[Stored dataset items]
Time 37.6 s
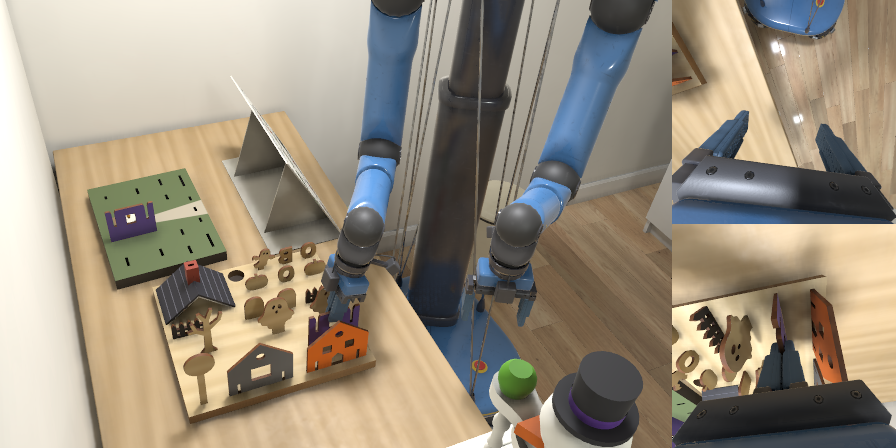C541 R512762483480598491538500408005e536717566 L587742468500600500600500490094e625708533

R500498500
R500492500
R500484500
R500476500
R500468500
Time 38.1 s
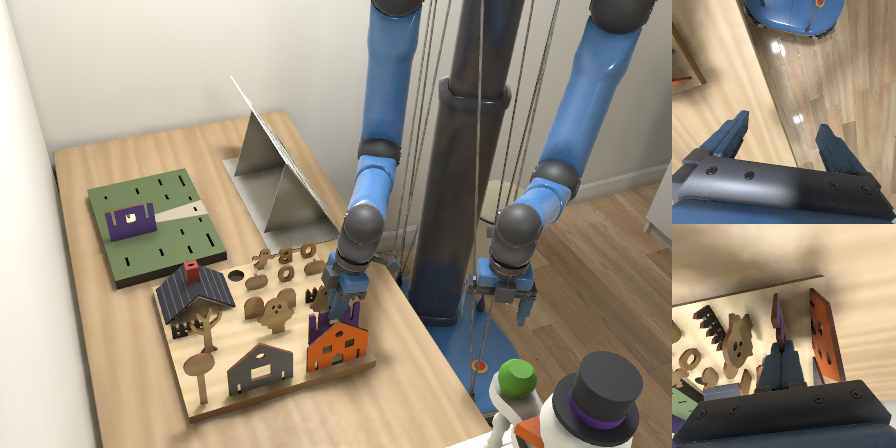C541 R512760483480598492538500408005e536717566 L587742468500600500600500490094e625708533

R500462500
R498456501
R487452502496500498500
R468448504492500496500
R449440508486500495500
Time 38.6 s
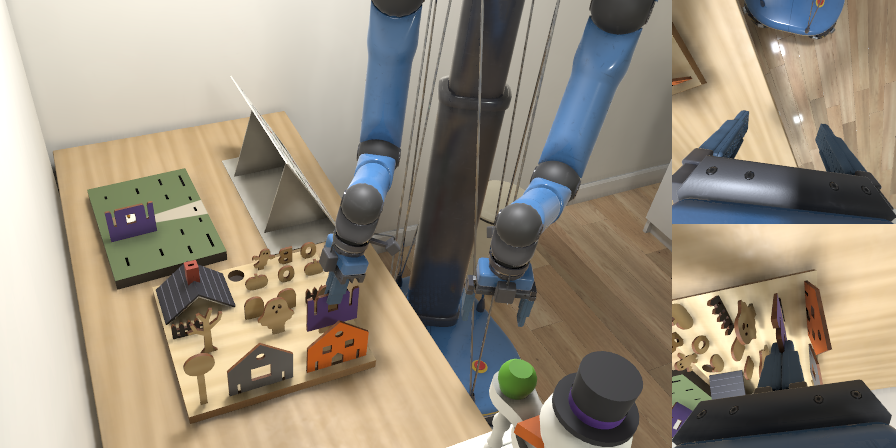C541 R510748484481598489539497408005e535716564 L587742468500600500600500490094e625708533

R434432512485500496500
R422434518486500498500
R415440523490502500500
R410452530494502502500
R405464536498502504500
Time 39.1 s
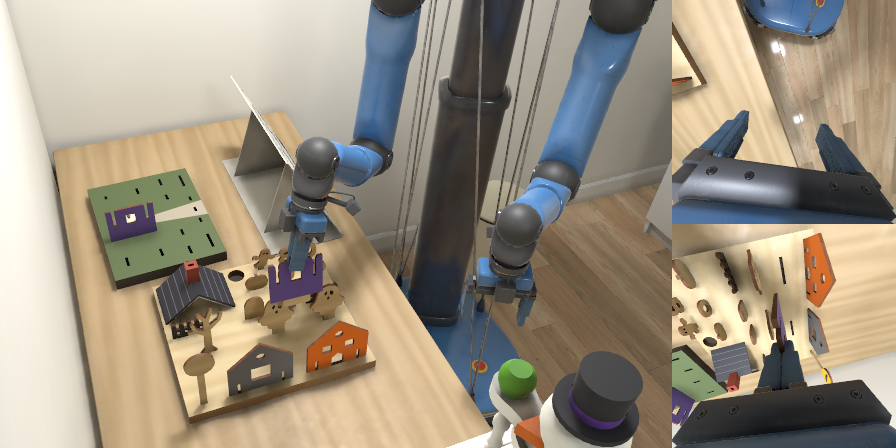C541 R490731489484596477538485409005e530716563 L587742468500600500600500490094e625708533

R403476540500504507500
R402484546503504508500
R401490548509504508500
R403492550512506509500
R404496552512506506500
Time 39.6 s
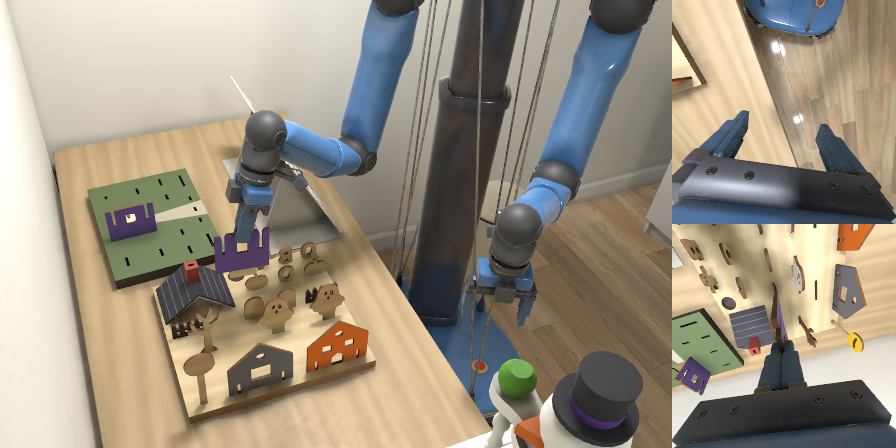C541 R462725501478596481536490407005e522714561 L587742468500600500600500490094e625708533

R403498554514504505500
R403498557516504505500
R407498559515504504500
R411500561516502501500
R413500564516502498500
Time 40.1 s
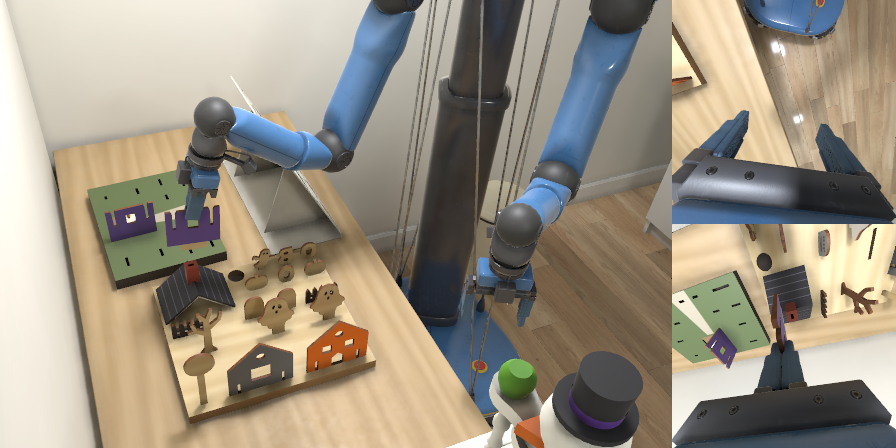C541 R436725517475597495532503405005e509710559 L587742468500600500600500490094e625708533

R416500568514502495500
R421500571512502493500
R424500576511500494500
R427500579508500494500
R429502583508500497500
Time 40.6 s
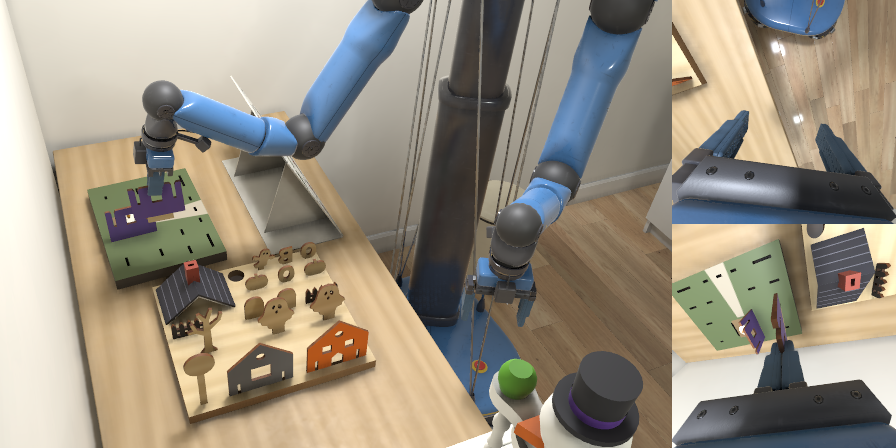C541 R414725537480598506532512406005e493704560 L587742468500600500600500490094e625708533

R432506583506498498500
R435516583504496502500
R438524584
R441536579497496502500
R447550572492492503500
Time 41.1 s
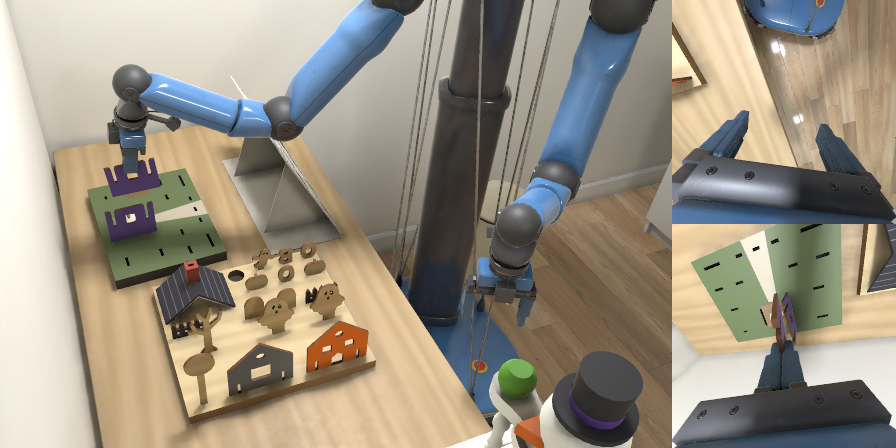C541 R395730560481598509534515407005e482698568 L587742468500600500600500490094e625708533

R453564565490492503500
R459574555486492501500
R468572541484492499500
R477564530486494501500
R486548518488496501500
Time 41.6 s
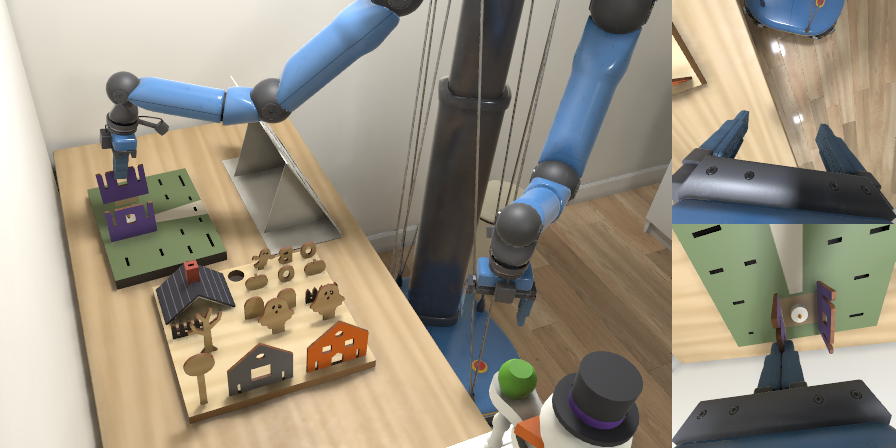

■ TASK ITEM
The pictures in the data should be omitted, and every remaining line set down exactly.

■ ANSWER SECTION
Time 37.6 s
C541 R512762483480598491538500408005e536717566 L587742468500600500600500490094e625708533

R500498500
R500492500
R500484500
R500476500
R500468500
Time 38.1 s
C541 R512760483480598492538500408005e536717566 L587742468500600500600500490094e625708533

R500462500
R498456501
R487452502496500498500
R468448504492500496500
R449440508486500495500
Time 38.6 s
C541 R510748484481598489539497408005e535716564 L587742468500600500600500490094e625708533

R434432512485500496500
R422434518486500498500
R415440523490502500500
R410452530494502502500
R405464536498502504500
Time 39.1 s
C541 R490731489484596477538485409005e530716563 L587742468500600500600500490094e625708533

R403476540500504507500
R402484546503504508500
R401490548509504508500
R403492550512506509500
R404496552512506506500
Time 39.6 s
C541 R462725501478596481536490407005e522714561 L587742468500600500600500490094e625708533

R403498554514504505500
R403498557516504505500
R407498559515504504500
R411500561516502501500
R413500564516502498500
Time 40.1 s
C541 R436725517475597495532503405005e509710559 L587742468500600500600500490094e625708533

R416500568514502495500
R421500571512502493500
R424500576511500494500
R427500579508500494500
R429502583508500497500
Time 40.6 s
C541 R414725537480598506532512406005e493704560 L587742468500600500600500490094e625708533

R432506583506498498500
R435516583504496502500
R438524584
R441536579497496502500
R447550572492492503500
Time 41.1 s
C541 R395730560481598509534515407005e482698568 L587742468500600500600500490094e625708533

R453564565490492503500
R459574555486492501500
R468572541484492499500
R477564530486494501500
R486548518488496501500
Time 41.6 s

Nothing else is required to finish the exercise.